Korean researchers create AI-based microplastic detection kit
09 Oct 2023 --- Researchers have developed a technology to detect microplastics (MPs), which can cause human and genetic toxicity through environmental pollution and the food chain. The scientists say that their machine learning (ML)-based system is expected to be used for various MPs detection and environmentally hazardous substances, such as bacteria, viruses and fungi.
The research team was led by Dr. Ho Sang Jung of the Department of Nano-Bio Convergence at the Korea Institute of Materials Science, a research institute under the Ministry of Science and ICT, in collaboration with the Kotiti Testing & Research Institute.
Developing on-site applicable, facile and quick MP detection methods remains challenging, according to the study authors. The study uses 3D-plasmonic gold nanopocket (3D-PGNP) nanoarchitecture on a paper substrate for simultaneous MP filtration and detection.
The paper-based 3D-PGNP is integrated with a syringe filter device, and then MP-containing solutions are injected through the syringe. Subsequent detection of the MPs using surface-enhanced Raman scattering (SERS) successfully identifies the MPs without pretreatment.
The interface and volumetric hotspot generation of 3D-PGNP around the captured MPs significantly improves the sensitivity, confirmed by finite-difference time-domain simulation.

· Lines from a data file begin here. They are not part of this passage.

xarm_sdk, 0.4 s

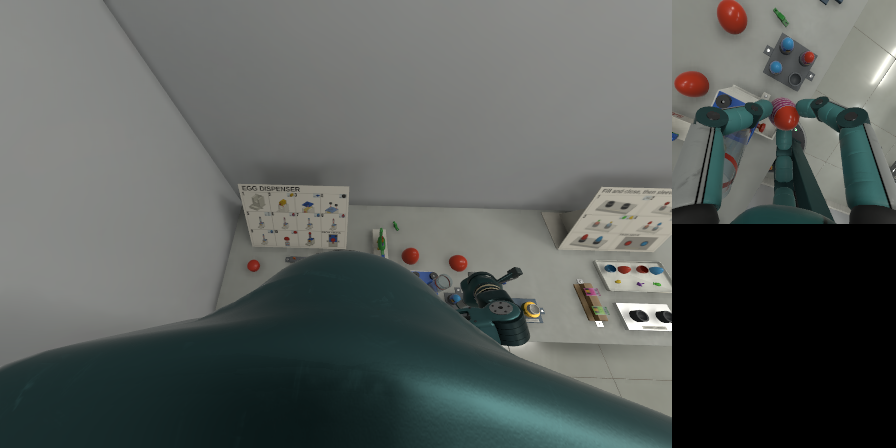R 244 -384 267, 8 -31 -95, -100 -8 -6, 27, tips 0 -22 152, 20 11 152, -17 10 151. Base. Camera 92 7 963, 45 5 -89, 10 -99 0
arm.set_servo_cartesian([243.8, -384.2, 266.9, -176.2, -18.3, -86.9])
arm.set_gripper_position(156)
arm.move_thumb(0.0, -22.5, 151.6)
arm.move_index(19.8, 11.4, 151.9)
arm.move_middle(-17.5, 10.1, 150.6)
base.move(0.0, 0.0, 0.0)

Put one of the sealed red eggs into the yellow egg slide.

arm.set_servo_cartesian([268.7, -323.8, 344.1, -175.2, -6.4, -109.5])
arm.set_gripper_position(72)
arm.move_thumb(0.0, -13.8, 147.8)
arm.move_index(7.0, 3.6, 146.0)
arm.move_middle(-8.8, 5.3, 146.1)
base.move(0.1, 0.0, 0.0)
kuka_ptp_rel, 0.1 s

Then, the SERS mapping images obtained from a portable Raman spectrometer are transformed into digital signals via ML technique to identify and quantify the MP distribution. The developed SERS-ML-based MP detection kit is applied for mixture MPs and real matrix samples, demonstrating that the method provides improved accuracy.

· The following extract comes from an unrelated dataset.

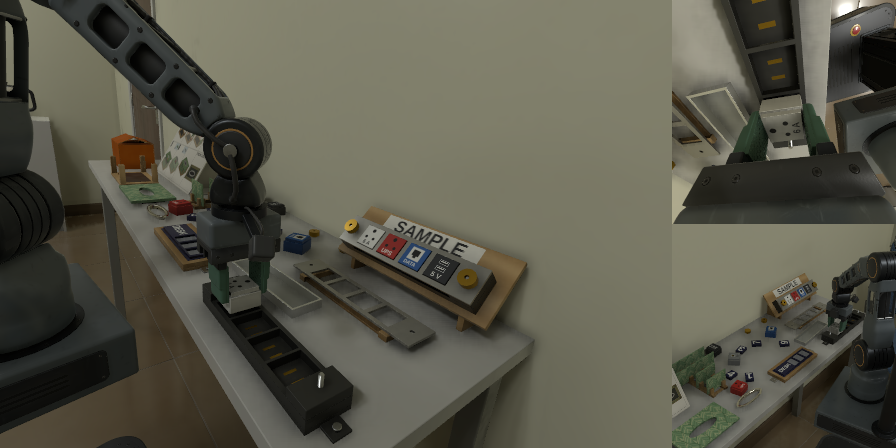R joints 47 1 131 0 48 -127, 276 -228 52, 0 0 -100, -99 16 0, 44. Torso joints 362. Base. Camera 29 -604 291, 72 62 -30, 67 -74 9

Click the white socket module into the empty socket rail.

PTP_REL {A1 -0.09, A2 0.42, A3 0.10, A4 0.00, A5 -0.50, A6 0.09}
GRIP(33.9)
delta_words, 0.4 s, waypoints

SERS is an optical technology that amplifies the Raman scattering signals of molecules adsorbed on plasmonic materials. Raman spectrum shows molecule-specific vibrational signals and has been widely used for environmental, biological and medical sensing.
Recent research using the SERS technique for MP detection focuses on the sensitive quantification of MP concentration, detection of various MP sizes and classification of the MP composition in the sample matrix.

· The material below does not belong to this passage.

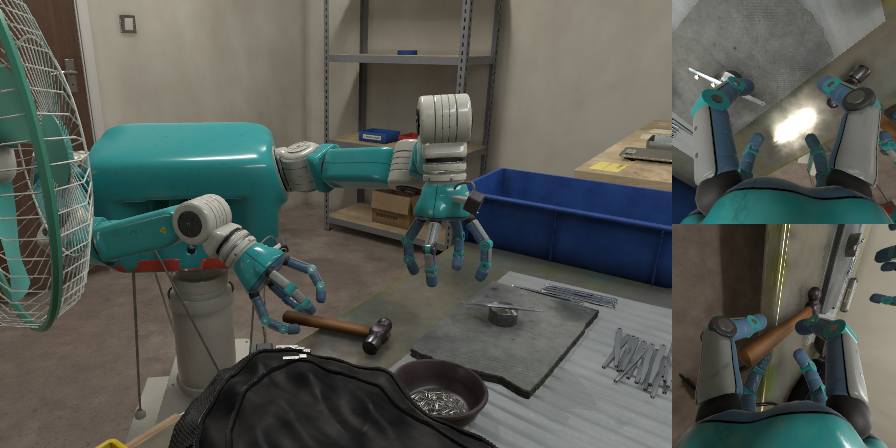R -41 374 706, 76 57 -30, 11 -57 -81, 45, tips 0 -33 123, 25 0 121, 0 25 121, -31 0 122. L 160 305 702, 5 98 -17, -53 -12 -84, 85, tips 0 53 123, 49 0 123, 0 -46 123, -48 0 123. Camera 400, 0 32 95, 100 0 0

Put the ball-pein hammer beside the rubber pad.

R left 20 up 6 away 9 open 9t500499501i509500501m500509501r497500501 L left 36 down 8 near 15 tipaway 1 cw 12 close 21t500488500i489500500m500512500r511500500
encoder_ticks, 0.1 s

But most of these studies use a SERS substrate comprising nanogaps, which limits the detection of large-sized MPs in the micro to submicrometer range because they are hard to place at the hotspot region, generating attenuated SERS signals far from the hotspot.
Furthermore, nanoparticle-mediated MP aggregation for SERS signal generation exhibits limitations regarding signal uniformity, which are induced by the heterogeneous attachment of nanoparticles to the MP surface.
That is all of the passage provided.